Visas for Students

by | Mar 8, 2017 | Immigrants | 0 comments

Visas for Students

If you are interested in becoming a full-time student in the United States, you will need to acquire either an M-1 Student Visa or an F-1 Student Visa. To acquire temporary legalization with a student visa you must meet the following criteria:

  • You must be enrolled in an educational program, a vocational program or a language-training program.
  • Your academic institution must be approved by the USCIS.
  • You must be enrolled as a student (full-time) at the academic institution.
  • You must be proficient in the English language or be enrolled in classes leading to fluency
  • You must have enough money to support yourself during the course of study
  • You must maintain a home abroad to show that you have no intention of staying.

The F-1 Student Visa enables you to enter America as a full-time student at an accredited university, college, academic high school, elementary school or language training program. You must be enrolled in a course of study that culminates in a degree or certificate. Your school must also be authorized by the United States Federal Government to accept international students.

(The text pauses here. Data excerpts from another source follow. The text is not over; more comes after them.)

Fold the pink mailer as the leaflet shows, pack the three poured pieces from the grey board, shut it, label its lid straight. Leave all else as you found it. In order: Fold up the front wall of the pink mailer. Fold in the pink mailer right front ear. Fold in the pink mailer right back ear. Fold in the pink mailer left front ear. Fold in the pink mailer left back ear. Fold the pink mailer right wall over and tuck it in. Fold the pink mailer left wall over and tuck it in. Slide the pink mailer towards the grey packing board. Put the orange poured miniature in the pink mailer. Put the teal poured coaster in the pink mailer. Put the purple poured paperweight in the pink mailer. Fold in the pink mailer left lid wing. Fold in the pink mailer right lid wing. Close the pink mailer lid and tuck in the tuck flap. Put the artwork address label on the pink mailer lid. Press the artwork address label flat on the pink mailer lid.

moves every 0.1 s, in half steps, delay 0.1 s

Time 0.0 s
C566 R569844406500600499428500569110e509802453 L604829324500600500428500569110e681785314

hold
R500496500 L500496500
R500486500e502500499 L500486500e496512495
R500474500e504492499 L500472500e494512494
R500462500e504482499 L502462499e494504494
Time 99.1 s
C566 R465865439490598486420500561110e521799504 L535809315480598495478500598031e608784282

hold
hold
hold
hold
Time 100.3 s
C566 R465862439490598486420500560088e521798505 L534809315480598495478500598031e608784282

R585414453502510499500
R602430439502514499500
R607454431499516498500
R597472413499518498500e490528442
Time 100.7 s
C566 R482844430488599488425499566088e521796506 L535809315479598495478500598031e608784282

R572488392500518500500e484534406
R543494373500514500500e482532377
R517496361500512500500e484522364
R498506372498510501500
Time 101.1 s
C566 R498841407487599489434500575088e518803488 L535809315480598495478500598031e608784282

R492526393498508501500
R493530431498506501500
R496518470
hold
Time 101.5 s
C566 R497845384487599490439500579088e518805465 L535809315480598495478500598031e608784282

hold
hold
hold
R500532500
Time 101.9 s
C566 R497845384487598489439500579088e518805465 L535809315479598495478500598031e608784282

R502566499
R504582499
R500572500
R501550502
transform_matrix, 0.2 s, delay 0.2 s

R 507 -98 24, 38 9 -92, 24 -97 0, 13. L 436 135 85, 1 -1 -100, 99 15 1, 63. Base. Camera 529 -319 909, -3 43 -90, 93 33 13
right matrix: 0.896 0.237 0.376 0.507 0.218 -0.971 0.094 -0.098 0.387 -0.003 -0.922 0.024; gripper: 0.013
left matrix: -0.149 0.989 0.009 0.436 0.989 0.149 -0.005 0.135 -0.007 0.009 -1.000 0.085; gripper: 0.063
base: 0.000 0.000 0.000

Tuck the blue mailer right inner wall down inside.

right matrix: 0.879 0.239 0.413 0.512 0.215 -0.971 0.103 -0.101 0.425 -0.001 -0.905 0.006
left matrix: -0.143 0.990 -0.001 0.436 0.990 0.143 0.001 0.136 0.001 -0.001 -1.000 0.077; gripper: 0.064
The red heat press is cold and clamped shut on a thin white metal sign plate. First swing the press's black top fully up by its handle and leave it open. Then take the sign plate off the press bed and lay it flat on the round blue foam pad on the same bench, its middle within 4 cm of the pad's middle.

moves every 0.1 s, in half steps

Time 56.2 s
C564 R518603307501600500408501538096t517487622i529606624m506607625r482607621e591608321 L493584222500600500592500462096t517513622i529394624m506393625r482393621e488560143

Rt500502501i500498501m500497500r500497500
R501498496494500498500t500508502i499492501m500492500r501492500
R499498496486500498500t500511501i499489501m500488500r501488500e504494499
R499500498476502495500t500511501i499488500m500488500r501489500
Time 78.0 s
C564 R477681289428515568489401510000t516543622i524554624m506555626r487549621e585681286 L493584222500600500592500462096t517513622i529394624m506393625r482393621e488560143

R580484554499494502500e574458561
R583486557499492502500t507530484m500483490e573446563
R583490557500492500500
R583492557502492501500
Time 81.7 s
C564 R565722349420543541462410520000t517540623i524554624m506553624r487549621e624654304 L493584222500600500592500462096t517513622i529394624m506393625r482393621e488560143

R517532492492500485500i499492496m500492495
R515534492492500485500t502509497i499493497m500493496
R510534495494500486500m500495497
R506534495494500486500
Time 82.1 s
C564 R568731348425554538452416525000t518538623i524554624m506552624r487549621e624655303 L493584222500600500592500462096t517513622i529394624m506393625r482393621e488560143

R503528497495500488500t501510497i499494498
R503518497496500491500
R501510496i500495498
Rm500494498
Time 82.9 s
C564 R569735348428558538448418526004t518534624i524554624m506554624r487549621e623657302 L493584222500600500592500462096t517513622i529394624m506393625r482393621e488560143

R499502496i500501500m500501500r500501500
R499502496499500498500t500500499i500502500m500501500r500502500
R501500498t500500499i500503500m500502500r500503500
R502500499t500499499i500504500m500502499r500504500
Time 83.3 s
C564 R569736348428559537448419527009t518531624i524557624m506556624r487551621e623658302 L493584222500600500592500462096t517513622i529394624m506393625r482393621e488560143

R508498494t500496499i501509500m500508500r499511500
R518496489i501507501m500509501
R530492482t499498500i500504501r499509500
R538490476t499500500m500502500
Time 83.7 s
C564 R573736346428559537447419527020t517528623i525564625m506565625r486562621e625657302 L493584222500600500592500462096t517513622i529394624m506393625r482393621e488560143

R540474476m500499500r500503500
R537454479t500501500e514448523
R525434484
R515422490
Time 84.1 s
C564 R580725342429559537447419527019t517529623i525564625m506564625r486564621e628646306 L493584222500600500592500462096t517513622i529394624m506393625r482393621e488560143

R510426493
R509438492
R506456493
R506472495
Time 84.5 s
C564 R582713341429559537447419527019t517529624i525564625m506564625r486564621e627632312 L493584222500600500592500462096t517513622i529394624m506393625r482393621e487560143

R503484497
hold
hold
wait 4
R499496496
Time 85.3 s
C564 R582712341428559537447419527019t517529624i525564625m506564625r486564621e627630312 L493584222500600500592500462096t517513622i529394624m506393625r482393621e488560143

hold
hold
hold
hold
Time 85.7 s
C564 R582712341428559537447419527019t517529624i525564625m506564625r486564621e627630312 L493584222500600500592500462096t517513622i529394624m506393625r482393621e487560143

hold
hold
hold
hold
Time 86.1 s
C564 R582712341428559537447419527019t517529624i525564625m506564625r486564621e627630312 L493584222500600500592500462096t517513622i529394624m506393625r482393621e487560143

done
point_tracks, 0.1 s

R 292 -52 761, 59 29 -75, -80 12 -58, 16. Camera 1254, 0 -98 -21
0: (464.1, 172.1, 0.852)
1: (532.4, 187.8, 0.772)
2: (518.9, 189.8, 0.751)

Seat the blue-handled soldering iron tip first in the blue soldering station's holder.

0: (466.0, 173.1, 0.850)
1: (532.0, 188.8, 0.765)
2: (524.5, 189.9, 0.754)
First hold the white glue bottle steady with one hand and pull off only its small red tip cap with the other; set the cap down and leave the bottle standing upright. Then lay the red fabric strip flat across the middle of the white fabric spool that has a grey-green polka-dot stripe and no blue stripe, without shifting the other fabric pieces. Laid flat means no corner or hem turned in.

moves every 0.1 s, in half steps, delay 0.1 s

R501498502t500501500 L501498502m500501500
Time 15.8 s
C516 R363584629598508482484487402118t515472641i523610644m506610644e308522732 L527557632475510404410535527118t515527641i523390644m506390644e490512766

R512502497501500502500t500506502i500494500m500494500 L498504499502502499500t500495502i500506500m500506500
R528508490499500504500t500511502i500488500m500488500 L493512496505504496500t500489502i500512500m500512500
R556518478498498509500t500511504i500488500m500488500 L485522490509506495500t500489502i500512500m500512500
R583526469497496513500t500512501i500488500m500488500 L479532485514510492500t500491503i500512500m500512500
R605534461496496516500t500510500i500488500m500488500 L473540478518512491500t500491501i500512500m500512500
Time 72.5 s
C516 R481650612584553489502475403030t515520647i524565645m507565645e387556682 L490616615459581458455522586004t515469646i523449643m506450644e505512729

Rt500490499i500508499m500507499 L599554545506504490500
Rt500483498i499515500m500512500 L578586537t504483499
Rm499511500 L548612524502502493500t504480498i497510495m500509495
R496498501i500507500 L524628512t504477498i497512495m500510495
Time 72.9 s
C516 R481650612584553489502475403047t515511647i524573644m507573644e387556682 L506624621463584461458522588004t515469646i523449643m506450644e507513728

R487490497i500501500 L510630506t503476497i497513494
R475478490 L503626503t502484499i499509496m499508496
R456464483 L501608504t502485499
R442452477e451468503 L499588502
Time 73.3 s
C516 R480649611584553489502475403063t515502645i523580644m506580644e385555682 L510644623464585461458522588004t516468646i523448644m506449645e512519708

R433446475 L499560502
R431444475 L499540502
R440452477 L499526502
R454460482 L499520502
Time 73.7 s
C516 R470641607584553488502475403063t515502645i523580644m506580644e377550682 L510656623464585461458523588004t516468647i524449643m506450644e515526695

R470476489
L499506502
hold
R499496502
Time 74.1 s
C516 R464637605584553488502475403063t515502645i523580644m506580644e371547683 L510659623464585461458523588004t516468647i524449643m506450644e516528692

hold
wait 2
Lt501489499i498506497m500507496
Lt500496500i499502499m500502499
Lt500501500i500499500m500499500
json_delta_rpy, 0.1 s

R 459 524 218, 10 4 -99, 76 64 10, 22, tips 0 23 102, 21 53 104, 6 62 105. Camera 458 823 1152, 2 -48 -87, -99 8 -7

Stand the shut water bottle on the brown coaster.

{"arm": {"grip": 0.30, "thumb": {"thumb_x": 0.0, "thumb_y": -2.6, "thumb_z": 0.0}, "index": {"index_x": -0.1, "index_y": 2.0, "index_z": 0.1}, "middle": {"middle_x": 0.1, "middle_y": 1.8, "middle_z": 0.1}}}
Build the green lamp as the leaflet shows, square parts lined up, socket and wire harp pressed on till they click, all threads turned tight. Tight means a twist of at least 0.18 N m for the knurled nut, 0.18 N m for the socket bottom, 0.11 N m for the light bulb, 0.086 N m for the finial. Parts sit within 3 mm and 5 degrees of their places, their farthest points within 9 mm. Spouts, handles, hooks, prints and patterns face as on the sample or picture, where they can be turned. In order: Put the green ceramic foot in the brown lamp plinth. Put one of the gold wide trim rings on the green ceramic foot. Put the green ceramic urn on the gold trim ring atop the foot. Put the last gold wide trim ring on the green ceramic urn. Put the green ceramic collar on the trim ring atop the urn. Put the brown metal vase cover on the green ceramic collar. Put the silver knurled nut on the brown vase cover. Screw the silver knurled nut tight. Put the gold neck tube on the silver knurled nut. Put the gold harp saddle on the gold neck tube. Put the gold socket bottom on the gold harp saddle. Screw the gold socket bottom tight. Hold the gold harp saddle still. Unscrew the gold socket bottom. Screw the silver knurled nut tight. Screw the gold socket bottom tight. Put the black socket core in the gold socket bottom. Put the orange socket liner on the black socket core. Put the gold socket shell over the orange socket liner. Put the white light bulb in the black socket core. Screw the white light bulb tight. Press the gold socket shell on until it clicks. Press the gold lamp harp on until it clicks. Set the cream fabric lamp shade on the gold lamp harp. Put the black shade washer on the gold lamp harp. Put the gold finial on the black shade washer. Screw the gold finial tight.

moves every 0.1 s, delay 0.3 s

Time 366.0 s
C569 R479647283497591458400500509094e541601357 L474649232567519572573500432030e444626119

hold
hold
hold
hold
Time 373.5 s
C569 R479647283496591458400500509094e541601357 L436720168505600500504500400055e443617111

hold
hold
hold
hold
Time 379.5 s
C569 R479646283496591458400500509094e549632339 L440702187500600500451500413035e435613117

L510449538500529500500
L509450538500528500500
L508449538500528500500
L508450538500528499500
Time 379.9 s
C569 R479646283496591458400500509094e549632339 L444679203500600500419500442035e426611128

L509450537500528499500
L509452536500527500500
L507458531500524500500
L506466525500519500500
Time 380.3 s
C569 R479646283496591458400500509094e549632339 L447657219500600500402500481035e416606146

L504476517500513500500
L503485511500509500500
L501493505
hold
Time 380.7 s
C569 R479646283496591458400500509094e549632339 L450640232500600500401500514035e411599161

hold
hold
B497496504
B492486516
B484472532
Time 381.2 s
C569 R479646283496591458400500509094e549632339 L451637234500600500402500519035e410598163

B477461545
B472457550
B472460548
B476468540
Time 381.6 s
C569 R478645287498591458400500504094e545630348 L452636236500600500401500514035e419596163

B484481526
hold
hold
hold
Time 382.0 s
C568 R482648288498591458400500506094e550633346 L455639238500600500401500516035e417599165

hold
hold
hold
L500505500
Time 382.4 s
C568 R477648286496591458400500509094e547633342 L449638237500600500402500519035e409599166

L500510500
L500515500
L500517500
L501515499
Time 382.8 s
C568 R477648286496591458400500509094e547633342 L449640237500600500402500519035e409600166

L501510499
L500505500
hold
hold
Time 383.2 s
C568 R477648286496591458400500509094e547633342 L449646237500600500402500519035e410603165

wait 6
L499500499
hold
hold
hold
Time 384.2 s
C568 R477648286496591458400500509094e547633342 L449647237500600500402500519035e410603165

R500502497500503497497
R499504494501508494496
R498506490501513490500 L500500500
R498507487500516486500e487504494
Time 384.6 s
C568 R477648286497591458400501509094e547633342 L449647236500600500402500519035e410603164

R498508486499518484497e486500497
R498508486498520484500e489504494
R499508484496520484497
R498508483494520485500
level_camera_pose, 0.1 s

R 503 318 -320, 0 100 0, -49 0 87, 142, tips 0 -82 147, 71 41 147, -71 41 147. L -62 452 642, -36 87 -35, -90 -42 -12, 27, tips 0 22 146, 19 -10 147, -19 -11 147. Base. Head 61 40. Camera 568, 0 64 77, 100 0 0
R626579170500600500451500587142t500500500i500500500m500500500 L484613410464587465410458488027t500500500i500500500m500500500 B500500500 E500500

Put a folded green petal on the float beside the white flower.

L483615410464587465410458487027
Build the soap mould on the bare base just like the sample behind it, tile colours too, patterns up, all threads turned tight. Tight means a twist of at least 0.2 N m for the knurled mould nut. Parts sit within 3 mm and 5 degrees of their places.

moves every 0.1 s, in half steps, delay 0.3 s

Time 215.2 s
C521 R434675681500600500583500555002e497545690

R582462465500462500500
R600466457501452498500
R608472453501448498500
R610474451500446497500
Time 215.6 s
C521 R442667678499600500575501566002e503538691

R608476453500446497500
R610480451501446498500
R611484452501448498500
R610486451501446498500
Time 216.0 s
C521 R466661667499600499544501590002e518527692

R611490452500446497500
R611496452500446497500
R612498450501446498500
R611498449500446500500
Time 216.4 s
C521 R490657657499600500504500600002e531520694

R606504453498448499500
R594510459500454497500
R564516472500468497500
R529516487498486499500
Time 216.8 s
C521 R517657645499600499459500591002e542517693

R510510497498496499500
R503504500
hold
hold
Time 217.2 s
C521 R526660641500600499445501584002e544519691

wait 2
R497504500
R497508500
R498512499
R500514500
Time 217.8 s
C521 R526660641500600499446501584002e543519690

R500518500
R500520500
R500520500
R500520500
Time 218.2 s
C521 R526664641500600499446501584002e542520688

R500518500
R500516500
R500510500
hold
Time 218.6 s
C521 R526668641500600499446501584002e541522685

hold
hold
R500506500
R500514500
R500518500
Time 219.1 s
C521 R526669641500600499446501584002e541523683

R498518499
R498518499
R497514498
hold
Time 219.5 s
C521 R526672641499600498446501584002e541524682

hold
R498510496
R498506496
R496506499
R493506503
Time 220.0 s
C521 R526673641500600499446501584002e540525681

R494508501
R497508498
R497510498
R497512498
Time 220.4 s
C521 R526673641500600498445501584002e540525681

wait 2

The M-1 Student Visa is for vocational students or students of non-academic programs (other than language courses).

Citizenship and the Military:

Members and certain veterans of the United States armed forces may be eligible for citizenship through their military service. Qualifying military service refers to participation in the United States Army, Air Force, Navy, Marine Corps, Coast Guard and certain branches of the National Guard.

Those who honorably serve in the United States Armed Services (at any time), will be deemed eligible to apply for citizenship; however, the applicant must satisfy the following requirements:

  • Be at least 18 years of age
  • Be able to read, write and speak basic English
  • Maintain permanent residency at the time of the application
  • Possess strong moral character
  • Have a knowledge of U.S history and government
  • Have resided in the United States, continuously, for at least five years and have been physically present in the country for at least 30 months out of the 5 years preceding the application.
  • Spouses and children of military members are also deemed eligible to apply for citizenship assuming they pass the following criteria:
  • Be at least 18 years of age
  • Establish that his or her spouse or parent is deployed abroad as an active service member
  • Be present in the United States pursuant to admission for permanent residence or at the time of naturalization
  • Be able to read, write and speak English
  • Have a basic knowledge of United States’ government and history.

Legalization through Asylee or Refugee Status:

If you were admitted to the United States as a qualifying member of an asylee or as a refugee, you may apply for permanent residence 1 year after your entry into America. If you were granted asylum in America, you may apply for permanent residency 1 year after you secured your status.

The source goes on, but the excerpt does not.